Sunday, March 14, 2010

Making bad presentations

During my conference attending binge, I came across another interesting aspect of most speakers. They make not so great presentations. Let me modify that. They make bad presentations. And that’s surprising. Most of them are professionals who do it for a living. How come they don’t know the basics.

I guess the keynote speaker at one of the conferences summarized it well. “Power corrupts, PowerPoint corrupts absolutely”. And I guess that’s where the primary problem lies. PowerPoint has made it so easy to create slides, we tend to forget the ultimate purpose of a presentation. Ultimately, the primary purpose of a presentation would be to communicate, effectively.

I noticed 3 major issues that seemed to be consistent across presentations.

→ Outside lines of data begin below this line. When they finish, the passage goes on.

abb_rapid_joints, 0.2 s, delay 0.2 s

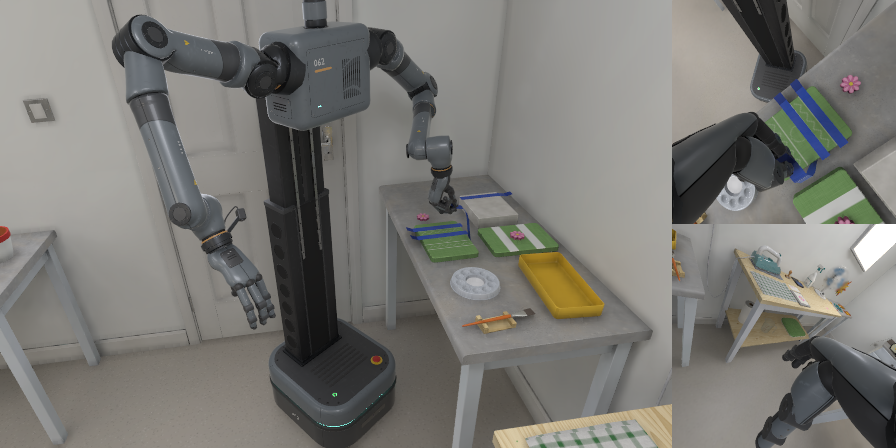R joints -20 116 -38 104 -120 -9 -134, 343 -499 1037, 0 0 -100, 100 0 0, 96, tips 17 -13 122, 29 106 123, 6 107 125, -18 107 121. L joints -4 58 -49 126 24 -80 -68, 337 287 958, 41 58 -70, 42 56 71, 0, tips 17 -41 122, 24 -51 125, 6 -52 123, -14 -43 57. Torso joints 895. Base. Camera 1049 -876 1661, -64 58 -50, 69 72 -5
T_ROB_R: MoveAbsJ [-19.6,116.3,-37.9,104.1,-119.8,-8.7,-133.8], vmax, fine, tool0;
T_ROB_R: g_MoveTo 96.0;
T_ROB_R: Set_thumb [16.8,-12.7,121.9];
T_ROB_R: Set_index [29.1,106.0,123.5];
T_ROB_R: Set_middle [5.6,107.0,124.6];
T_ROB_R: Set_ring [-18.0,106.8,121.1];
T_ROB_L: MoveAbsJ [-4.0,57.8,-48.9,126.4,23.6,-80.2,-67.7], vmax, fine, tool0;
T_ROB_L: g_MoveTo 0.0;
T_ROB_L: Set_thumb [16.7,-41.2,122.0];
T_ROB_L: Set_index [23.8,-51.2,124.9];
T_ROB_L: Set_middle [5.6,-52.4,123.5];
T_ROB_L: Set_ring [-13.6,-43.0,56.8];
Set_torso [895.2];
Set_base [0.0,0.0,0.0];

The first was about the creation tool dominating. Just because PowerPoint could do a lot of stuff, easily does not mean it had to be used. So you’ll find ghastly templates, and awful transitions and multicolored slides, all of which not only make the presentation look amateurish, they distract. And don’t help communicate.

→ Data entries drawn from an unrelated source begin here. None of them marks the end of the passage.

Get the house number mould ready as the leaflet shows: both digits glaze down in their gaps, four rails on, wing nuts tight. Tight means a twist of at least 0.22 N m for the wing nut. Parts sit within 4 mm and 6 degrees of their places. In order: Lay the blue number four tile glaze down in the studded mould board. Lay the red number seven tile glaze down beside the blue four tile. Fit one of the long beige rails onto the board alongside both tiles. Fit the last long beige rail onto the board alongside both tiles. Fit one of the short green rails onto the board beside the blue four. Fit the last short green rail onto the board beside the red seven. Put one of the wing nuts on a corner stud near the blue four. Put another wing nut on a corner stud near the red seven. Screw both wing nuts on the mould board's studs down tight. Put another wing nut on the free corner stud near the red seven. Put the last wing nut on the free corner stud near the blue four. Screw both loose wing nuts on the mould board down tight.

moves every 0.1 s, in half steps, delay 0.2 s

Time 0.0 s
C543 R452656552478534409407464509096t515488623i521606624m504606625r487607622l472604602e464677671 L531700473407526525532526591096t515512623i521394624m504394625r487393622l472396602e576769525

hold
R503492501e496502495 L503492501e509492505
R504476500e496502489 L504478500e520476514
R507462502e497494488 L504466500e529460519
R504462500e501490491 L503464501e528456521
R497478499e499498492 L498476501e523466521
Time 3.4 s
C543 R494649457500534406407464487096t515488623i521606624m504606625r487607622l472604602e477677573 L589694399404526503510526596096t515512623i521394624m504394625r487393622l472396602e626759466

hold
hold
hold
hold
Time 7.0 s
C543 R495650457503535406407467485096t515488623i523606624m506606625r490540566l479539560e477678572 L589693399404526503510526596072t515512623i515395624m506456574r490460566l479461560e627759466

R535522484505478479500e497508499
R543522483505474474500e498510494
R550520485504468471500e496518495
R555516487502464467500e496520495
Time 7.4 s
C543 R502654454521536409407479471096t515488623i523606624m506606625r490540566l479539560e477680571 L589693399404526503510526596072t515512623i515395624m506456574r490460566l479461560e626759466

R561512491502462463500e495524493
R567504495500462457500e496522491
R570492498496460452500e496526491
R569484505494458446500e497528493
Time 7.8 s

The second is what I call “Verbal Diarrhea”. Speakers feel that they need to cramp everything they ever learnt in the last 50 years in 100 slides for a 30 minute presentation. They are bound to exceed their time. You don’t have to be Einstein to figure that you can’t deliver at the rate of more than 3 slides every minute for 30 minutes.

The 3rd is the presentation itself. They read from the slide. Hey, guess what. The audience knows to read too. And they probably read much faster than you do. So it gets downright boring.

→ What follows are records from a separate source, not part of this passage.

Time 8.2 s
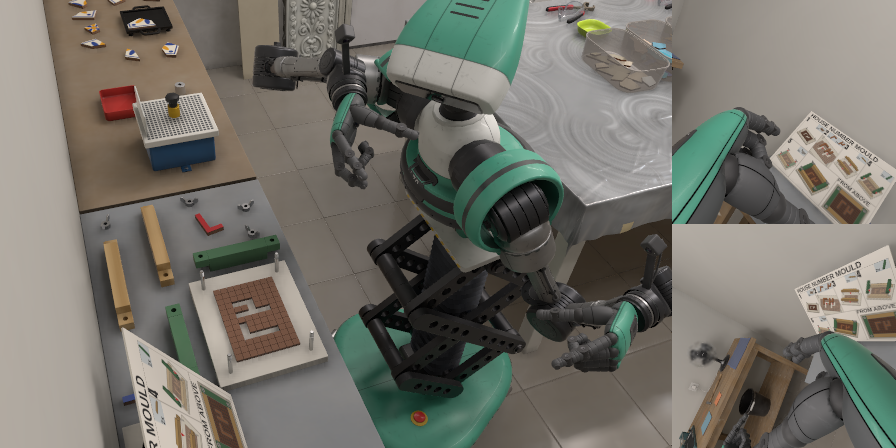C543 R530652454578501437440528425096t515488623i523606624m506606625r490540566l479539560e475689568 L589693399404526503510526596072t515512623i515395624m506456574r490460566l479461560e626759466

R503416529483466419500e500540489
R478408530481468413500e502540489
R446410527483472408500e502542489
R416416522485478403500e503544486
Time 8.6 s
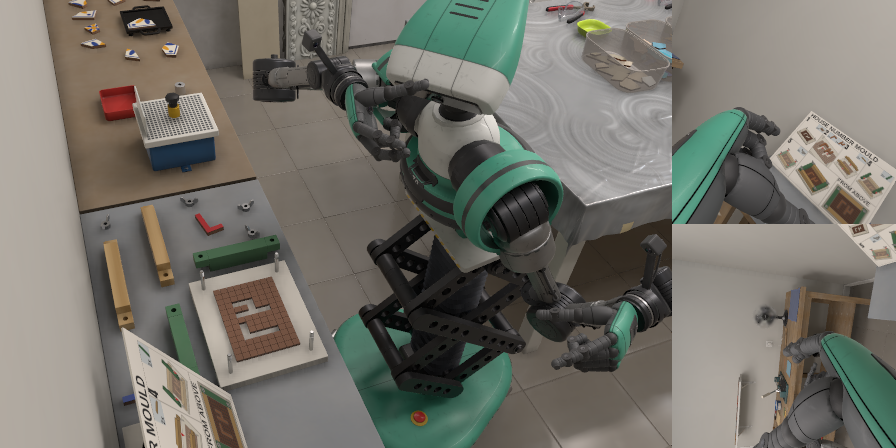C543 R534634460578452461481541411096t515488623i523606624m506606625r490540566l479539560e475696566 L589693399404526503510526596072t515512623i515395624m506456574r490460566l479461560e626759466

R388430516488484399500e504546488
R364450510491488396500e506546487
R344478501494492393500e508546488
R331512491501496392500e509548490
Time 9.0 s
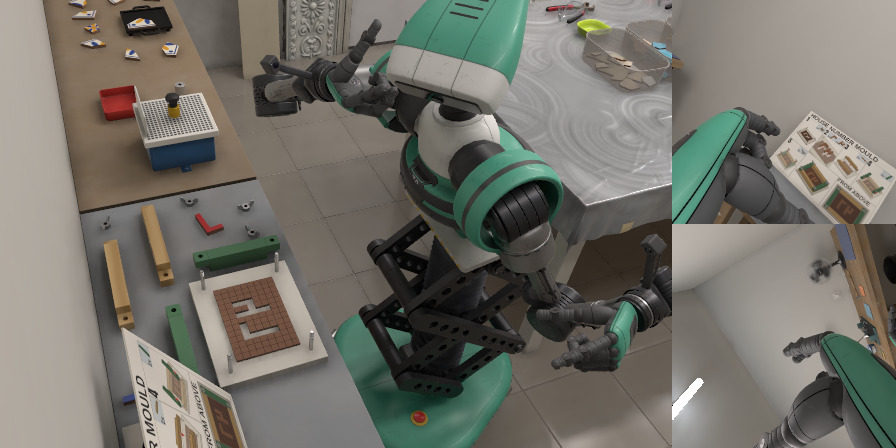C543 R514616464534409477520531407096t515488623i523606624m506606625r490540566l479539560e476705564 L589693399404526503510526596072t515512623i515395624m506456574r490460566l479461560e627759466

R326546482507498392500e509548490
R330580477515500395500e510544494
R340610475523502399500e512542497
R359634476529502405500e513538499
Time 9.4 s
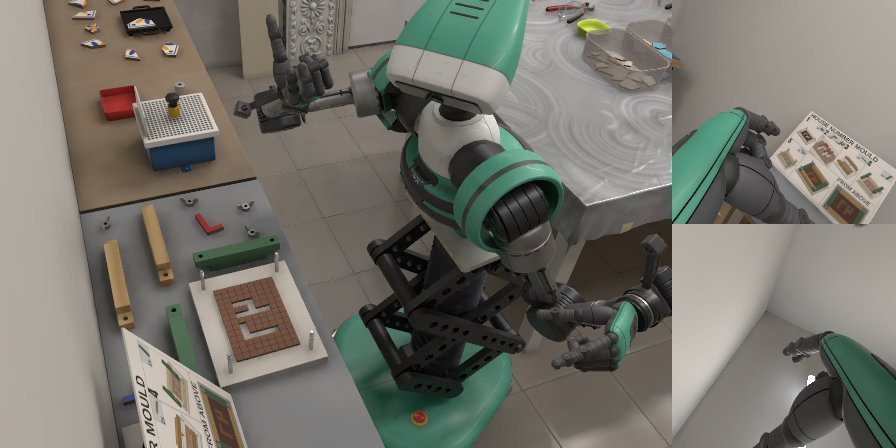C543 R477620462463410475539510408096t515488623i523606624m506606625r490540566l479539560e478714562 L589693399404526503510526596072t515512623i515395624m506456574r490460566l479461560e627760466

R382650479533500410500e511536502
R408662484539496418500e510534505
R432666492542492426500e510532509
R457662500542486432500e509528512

For making good presentations, there are a few simple things one could try. Foremost have 1 idea you’d like to communicate. And lead up to that 1 idea. Don’t have more than 1 slide per minute that you have, after setting aside time for Q&A. So if you have 30 minutes, keep aside 5 minutes for Q&A and so have between 20 -25 slides.  Use a simple template and have a large headline and large copy with not more than 5 – 8 words per point. And finally what you say, should be related to, but not be visible on the slide. All of this will require practice and hard work. But then if you want to win over your audience, you’ll need lots of practice and even more hard work.